While collecting in the hills above Tierra Blanca, Petitfour was mistaken for a Villista revolutionary and felled by a federale’s bullet.

23

Quilcock’s basis for this assertion remains unknown.

24

See Profile #298 (Prim & Gjetost), infra.

25

Quilcock, Flora of Coahuila, pp. 96-129.

26

Quilcock’s basis for tracing any conspiracy in re the Cates affair back to my father is unclear. In the absence of same, I find the accusation difficult to credit. He is no more specific with respect to his allegations that my father ever perpetrated an act of academic dishonesty.

27

My research suggests that she was the only woman other than my mother to whom Quilcock ever declared his love.
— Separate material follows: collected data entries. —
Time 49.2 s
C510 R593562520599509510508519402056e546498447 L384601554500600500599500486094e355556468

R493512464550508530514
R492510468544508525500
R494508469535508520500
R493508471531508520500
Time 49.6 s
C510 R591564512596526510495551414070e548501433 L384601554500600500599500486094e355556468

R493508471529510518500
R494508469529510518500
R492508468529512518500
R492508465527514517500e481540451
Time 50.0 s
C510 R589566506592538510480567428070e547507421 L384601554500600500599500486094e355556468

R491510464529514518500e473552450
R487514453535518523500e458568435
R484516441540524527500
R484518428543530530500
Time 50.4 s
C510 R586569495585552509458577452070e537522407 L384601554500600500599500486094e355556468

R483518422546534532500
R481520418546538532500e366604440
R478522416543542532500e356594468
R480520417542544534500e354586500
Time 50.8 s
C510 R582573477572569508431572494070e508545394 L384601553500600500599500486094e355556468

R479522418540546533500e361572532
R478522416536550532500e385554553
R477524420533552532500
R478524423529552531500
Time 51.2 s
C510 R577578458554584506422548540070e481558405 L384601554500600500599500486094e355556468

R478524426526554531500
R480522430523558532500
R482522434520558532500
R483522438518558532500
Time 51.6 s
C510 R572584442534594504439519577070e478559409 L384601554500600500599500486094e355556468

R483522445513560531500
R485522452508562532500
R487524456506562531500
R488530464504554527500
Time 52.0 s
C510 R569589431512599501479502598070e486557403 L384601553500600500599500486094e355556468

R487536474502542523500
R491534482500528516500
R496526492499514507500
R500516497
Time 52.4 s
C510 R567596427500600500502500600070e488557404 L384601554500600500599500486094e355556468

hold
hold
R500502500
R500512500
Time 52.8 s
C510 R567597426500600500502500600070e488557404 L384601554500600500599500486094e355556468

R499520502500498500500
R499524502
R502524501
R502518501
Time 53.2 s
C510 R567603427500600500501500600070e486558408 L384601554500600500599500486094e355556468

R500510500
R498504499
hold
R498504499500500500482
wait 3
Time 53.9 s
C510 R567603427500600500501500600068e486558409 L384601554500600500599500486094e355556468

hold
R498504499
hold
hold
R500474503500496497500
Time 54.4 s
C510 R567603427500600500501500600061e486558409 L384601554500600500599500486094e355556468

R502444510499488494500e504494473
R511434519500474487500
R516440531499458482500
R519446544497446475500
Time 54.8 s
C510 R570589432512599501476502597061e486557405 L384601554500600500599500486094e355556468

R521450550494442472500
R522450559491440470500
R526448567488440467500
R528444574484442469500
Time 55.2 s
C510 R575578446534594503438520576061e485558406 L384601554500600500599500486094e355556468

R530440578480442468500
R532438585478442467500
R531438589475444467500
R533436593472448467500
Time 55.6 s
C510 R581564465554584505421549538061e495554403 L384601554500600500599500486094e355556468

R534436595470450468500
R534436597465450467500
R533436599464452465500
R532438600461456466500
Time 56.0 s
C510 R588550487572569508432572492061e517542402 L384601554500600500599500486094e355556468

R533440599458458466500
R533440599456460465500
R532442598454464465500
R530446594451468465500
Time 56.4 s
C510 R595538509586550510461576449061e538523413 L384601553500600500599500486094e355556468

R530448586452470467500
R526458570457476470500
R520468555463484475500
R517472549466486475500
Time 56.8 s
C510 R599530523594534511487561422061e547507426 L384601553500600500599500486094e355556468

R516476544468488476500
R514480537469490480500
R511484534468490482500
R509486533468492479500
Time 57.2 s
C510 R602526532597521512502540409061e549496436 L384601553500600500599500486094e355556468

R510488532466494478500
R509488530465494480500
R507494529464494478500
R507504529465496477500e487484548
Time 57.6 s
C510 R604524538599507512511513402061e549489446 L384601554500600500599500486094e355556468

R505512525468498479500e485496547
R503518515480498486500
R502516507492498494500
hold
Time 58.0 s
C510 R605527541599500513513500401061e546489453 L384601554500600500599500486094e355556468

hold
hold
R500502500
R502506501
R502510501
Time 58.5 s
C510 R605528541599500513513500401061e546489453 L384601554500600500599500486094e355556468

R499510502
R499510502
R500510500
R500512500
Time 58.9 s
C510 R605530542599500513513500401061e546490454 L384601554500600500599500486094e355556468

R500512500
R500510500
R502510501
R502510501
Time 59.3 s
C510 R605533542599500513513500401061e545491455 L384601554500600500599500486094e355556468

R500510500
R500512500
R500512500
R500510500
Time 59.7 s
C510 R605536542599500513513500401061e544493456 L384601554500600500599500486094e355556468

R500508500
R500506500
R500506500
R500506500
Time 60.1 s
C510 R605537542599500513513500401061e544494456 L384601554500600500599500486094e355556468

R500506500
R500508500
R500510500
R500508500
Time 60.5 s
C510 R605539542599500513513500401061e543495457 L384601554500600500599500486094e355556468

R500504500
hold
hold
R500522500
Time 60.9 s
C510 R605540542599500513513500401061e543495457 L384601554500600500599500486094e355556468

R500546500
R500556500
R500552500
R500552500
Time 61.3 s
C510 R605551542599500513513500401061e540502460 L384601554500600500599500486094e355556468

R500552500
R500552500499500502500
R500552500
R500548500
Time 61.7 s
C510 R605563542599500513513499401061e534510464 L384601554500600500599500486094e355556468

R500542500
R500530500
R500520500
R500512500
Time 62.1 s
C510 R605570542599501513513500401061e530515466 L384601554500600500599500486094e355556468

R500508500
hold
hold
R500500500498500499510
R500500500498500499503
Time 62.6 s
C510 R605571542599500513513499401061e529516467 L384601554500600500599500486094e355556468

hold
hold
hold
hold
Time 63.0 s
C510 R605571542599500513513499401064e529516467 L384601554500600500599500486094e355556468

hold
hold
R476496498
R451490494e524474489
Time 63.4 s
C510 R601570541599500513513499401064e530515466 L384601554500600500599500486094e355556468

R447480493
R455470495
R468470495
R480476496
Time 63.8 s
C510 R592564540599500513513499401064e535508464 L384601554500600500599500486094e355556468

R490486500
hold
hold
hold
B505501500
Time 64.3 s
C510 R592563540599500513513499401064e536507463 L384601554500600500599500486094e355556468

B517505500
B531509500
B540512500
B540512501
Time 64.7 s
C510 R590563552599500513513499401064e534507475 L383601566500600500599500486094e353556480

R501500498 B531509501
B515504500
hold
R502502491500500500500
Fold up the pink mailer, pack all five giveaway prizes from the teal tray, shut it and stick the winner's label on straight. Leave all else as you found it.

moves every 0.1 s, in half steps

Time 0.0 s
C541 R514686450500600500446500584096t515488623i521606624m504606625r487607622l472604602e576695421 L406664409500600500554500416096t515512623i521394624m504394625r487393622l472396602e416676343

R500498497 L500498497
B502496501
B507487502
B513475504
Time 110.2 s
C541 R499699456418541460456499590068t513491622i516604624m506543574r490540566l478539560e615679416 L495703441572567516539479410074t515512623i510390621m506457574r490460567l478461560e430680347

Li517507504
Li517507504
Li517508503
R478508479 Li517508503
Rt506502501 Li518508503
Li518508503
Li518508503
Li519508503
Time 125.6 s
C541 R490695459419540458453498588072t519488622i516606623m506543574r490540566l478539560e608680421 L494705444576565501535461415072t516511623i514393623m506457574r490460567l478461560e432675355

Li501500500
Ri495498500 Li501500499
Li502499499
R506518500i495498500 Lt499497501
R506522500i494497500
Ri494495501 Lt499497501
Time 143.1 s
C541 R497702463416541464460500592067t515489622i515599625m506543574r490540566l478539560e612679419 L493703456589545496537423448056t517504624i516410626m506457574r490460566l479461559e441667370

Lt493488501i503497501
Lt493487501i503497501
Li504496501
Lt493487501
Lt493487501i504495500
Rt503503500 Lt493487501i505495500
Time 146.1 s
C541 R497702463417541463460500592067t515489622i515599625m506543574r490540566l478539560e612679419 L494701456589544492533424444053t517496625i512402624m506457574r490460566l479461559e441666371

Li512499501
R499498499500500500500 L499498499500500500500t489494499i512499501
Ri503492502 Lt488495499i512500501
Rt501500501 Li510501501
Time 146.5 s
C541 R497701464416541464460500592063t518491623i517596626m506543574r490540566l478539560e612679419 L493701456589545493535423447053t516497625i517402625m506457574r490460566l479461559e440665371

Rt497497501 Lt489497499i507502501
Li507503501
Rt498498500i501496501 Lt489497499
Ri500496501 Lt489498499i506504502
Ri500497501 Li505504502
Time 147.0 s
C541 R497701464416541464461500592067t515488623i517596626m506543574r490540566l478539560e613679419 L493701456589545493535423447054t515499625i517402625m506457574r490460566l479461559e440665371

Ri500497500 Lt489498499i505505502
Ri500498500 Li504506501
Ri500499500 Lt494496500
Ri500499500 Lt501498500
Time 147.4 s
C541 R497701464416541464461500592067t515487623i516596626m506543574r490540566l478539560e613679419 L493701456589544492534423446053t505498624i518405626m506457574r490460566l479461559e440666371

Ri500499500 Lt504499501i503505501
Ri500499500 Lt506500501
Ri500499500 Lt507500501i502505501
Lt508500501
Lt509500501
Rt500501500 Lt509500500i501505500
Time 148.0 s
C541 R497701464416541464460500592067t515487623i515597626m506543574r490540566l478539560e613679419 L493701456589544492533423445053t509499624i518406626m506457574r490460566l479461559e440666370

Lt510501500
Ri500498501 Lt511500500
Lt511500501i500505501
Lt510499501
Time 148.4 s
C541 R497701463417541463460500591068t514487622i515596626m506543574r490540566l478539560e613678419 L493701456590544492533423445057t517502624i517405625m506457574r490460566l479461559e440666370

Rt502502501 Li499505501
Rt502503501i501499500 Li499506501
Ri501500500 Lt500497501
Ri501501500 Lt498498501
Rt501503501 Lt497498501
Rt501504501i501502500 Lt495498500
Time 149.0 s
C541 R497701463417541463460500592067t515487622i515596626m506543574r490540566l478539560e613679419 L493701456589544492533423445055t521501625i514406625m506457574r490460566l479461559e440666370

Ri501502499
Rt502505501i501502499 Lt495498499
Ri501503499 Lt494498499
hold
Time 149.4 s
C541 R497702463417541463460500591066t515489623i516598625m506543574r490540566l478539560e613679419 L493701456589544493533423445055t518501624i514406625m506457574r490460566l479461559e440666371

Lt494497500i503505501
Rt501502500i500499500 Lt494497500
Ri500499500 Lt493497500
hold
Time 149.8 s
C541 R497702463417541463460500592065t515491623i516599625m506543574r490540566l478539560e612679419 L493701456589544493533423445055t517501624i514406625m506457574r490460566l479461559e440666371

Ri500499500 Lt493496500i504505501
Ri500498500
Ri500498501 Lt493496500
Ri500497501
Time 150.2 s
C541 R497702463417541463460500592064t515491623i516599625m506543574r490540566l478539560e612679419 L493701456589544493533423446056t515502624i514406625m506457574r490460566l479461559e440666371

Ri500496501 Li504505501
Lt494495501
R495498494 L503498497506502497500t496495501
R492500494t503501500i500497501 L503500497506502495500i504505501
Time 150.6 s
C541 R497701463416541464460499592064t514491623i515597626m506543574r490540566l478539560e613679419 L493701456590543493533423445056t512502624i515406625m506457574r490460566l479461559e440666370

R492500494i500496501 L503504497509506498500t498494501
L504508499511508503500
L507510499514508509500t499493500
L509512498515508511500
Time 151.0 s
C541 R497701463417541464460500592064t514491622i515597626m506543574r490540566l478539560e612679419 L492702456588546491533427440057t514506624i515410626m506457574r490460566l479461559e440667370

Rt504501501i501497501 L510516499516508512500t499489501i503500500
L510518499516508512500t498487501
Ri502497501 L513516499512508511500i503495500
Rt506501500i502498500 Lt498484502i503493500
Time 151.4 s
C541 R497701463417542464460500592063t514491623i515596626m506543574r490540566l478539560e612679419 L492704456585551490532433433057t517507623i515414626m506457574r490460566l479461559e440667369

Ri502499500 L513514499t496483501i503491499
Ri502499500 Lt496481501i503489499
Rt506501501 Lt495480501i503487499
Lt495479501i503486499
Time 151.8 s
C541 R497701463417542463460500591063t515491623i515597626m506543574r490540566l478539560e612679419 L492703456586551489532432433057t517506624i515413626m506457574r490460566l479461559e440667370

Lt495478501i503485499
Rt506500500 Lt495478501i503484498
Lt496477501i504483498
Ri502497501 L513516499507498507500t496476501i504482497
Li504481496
His selection of her, though, was unfortunate; as her scandalous late-life memoir, Pistils at Dawn: An Erotic Life in the World of Botany (1961), made clear, her attentions were reserved for members of the fairer sex.

28

Imagine my father’s reaction when he first heard of Quilcock’s attempt to name the species after my mother!

29

My parents came to Mulholland in 1919, when Fitzgilbert, in his capacity as dean of sciences, recruited my father to take over as chair of the biology department. My mother received an assistant professorship as part of the arrangement. Quilcock, of course, took all of this as evidence of a conspiracy to drive him out of the university. Grimly defiant, he held his ground for six tense years, until he was undone by his erratic behavior. See Profile #424 (Fitzgilbert), infra.